"What Do I Know? turns one!" types Chatty KathyF.
A year ago I was bored, so I started a blog. (That's sort of how I ended up with two children, and the similarity doesn't end there. Blogs are whiny, self-centered, and can't be left unattended for long. Poopy nappies figure in there too.)
More than once, I've asked myself why I do this, though I try to keep public navel gazing to a minimum. As I celebrate the first birthday of What Do I Know? I'll indulge: it's my space, after all. But I'm also tempted to ask, what have I learned—err, What Do I Know Now?
I began this blog with few aspirations and even fewer HTML skills. It took days to figure out how to make a hyperlink, and weeks to learn how to insert images. I primarily wanted to amuse my family and friends with snark-filled rants about life in a foreign country. (Actually, I didn't know what "snark" meant either; that's another thing I've learned.) I also knew I'd be ranting about politics, a passion of mine ever since I proudly admitted to being a liberal in northeast Louisiana in 1980. There was also mention of sharing "pustules of knowledge", whatever those are.
And I had a vague notion to post the odd recipe.
My first post detailed my torturous search for a blog name and debated plural first-person usage. In the second I delved into statistics and quickly delved back out. The third was quite possibly my finest; they've slunk downhill from there.
A few months later I tried to stir the pot during the British elections; my efforts were met with snores. As far as I know Tony Blair never even read my letters offering advice. I did hit the link jackpot with a little piece I tossed off one day called Downing Street Memo for Dummies; thousands viewed it in one day, causing my head to spin. (After it swelled; messy sight it was too.) This one also got me some major hittage, and cinched my rep as a Feminazi. When I took liberals to task, I touched some nerves, and when I blogged about the London bombings, I touched my own nerves.
My favorite posts are the ones about my dog, but commenters seem attracted to Friday Cow (and Other Species) Blogging. Speaking of comments, you've posted 2140, while I've written 560 posts. If each one is equivalent to a page, I could have written a novel instead. But then I've been there, done that, and with almost 70,000 page views, my blog has had more readers than my fiction ever will.
I've learned to writer faster, though not necessarily better. When I first started blogging, I'd painstakingly type essays in Word, then transfer them character by character into TypePad, editing along the way. I'd sometimes spend several days crafting a post I'd feel comfortable showing the world. I was a very self-conscious writer, and it showed.
Now I lob them out there like spitballs aimed at the ceiling. A quick spellcheck and I'm done. Quality has slipped; readership is up. (My inner perfectionist suspects there's a lesson there, but isn't quite ready to hear it.) Dazzling metaphors? Why bother, when a picture is worth a thousand similes?
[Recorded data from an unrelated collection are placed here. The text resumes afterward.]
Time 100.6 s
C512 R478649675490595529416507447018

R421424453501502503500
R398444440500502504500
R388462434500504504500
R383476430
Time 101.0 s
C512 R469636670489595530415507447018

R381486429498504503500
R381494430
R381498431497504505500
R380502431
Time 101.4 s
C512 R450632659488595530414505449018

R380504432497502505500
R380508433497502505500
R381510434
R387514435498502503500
Blogging has changed my life. Yes, really. I find myself signing up to do things so that I'll have something to blog about. No one wants to read about What I Did in My Cave Today, so I venture out, in search of a blog post, and find my life is enriched by my experiences. (Insert sappy score here—You Light Up My Life or else Wind Beneath My Wings.) I constantly ask myself, is this blogworthy? What if I can get photos? Would one of the Kathys enjoy hearing about this? Because it's all about the Chatty Kathys.
Blogging gives new meaning to "talking to oneself." I blog to myself, while driving, reading, walking in the woods—those woods are littered with my tossed off ideas. (Metaphor! You're back!) And isn't it odd how the most mundane of days sounds much more fun on a blog? I've almost convinced myself I'm living the high life while I shovel the dog poop.
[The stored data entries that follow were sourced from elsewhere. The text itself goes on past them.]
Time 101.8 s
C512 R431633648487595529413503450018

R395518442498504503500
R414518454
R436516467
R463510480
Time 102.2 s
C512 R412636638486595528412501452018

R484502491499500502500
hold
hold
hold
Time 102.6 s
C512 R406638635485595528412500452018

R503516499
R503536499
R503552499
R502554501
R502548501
I've made friends at other blogs, the perfect kind of friends: I can ignore them if I'm feeling introverted, for days or weeks, and then pop in and say hello. No need to make conversation over lunch; an occasional comment fills the social obligation.
I've given up on being a news-chasing a-list blogger, though occasionally when the news is right in front of me I chime in. Politics, though, still fascinates me and I can't resist the occasional rant from left field. I don't for a moment suspect it changes any minds, although I hope the few readers I have who don't already agree with me might at least scratch their heads and wonder.
And maybe that's enough.
So, in conclusion (she finally says, as the audience blinks awake) I've decided to keep this whiny, navel-gazing, poorly written but mostly grammatically correct blog, for now, even though I'm nowhere near as bored as I was one year (and one day) ago. Blame that, I suppose, on the blog.
What do I know now? A lot more. But still not enough.